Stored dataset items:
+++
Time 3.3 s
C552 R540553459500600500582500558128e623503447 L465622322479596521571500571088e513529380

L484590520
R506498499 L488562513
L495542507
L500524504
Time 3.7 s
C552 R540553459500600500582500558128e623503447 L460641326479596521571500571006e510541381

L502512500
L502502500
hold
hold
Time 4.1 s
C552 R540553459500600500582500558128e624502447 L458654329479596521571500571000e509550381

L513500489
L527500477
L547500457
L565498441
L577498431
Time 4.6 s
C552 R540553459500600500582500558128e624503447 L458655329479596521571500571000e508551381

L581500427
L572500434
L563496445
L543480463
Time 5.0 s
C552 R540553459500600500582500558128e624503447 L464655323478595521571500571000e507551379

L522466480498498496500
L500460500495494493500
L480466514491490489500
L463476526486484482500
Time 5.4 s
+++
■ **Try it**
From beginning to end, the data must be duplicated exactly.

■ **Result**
Time 3.3 s
C552 R540553459500600500582500558128e623503447 L465622322479596521571500571088e513529380

L484590520
R506498499 L488562513
L495542507
L500524504
Time 3.7 s
C552 R540553459500600500582500558128e623503447 L460641326479596521571500571006e510541381

L502512500
L502502500
hold
hold
Time 4.1 s
C552 R540553459500600500582500558128e624502447 L458654329479596521571500571000e509550381

L513500489
L527500477
L547500457
L565498441
L577498431
Time 4.6 s
C552 R540553459500600500582500558128e624503447 L458655329479596521571500571000e508551381

L581500427
L572500434
L563496445
L543480463
Time 5.0 s
C552 R540553459500600500582500558128e624503447 L464655323478595521571500571000e507551379

L522466480498498496500
L500460500495494493500
L480466514491490489500
L463476526486484482500
Time 5.4 s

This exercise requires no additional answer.